Head of Market Strategy at Ebury Providing expert currency analysis so small and mid-sized businesses can effectively navigate international markets.

This week has been a volatile one in the FX market and we could be in for more of the same today, particularly with the release of US retail sales data for April.

I
t has been an interesting few days for the US dollar. The greenback was under heavy selling pressure late last week following a very underwhelming nonfarm payrolls report, which calmed expectations that the US economy may be close to overheating. Wednesday’s inflation data has, however, painted an altogether different picture.

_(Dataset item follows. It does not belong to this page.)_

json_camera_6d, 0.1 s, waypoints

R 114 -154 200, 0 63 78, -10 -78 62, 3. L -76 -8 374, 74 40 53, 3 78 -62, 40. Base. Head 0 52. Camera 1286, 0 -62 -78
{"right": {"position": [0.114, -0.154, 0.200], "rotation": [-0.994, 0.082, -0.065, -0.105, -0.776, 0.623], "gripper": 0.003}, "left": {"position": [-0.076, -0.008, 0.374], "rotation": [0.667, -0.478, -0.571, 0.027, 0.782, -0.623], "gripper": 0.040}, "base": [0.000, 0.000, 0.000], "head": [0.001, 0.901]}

Headline inflation rose at its fastest pace since 2009, while core price growth surged by the most since 1981. This has once again got investors and analysts alike questioning whether the Federal Reserve would be right to consider raising interest rates at a faster pace than policymakers are currently pencilling in.

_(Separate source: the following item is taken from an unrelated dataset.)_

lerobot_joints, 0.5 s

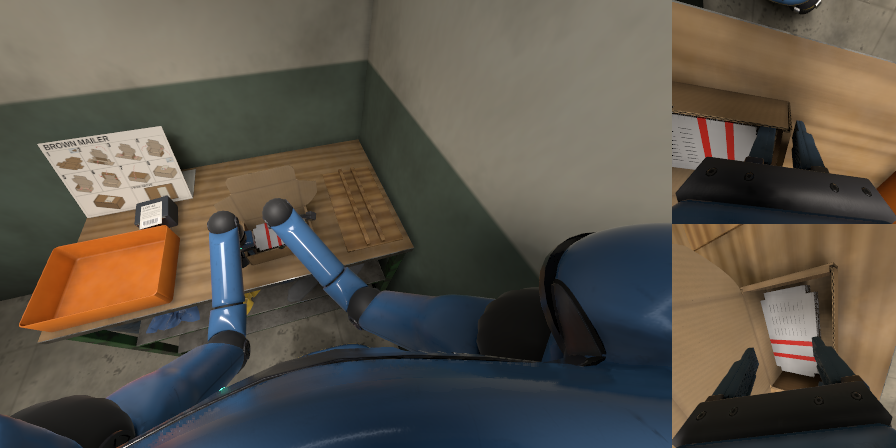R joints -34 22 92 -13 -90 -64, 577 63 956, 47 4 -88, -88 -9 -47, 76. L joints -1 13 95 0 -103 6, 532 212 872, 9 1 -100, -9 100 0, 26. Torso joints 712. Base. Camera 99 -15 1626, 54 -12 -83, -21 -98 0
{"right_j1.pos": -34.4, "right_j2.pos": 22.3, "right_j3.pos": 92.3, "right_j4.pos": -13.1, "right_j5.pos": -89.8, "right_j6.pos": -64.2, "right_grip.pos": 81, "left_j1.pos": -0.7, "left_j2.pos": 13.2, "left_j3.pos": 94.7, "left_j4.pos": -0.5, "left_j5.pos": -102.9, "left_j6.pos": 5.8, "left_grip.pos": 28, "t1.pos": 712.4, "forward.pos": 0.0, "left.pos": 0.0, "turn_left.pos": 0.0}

The strength of today’s retail sales data is anyone’s guess at this point. Economists are forecasting a modest increase in sales of around 1% following the sharp 9.8% increase in March. Given the ongoing impressive vaccination progress in the US and the continued unwinding in virus restrictions, it’s not unreasonable to expect a slightly stronger number than the market is currently pricing in. Another much stronger-than-expected print here would fuel additional bets in favour of a more hawkish Fed and could send the dollar racing back towards the 1.20 level versus the euro. A disappointing reading would, however, suggest that the recovery is perhaps losing a bit of steam and that the spike in US inflation may prove fleeting.

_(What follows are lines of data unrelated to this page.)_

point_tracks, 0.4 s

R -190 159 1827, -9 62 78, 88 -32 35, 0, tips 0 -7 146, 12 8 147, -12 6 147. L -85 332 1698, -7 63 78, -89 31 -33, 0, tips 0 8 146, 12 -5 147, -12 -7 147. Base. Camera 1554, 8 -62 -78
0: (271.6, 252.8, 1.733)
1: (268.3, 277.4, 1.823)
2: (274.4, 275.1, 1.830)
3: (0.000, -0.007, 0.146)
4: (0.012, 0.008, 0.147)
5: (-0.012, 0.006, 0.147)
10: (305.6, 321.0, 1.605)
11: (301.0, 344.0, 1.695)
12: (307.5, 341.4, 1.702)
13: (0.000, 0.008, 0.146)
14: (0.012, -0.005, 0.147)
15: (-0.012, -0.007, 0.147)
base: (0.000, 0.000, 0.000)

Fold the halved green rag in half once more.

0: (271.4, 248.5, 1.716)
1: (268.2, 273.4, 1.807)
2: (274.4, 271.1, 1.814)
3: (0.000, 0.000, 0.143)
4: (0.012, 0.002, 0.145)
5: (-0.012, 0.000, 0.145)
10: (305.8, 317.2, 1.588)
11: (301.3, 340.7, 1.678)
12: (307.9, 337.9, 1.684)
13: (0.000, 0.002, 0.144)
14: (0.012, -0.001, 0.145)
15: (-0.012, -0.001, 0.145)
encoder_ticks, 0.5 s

BoE’s Bailey stresses UK inflation spike to prove temporary

There was no major economic data out of either the UK or Euro Area on Thursday, and none set for release on Friday either. Sterling has spent the last 24 hours or so stuck within a narrow band. Governor of the Bank of England Andrew Bailey spoke on Thursday, although he failed to add anything that investors didn’t already know. Bailey stated that he thought upward pressure on inflation would prove temporary, but that the spike in consumer price growth in the US meant that he would be looking at the UK’s inflation situation more closely. Lockdown measures are set to be eased again in the UK as planned on Monday and there is a great deal of optimism surrounding the country’s economic outlook. Next week will see the release of inflation and retail sales data for April and it will be interesting to see whether the recent easing of restrictions is reflected in stronger readings here. If that were to be the case, we would expect sterling to test last week’s multi-month highs versus the dollar.

As mentioned, there has been little to report out of the Eurozone in the past couple of days, with no major economic data prints on tap. EUR/USD has been driven almost entirely by goings on in the US and we expect that to remain the case today.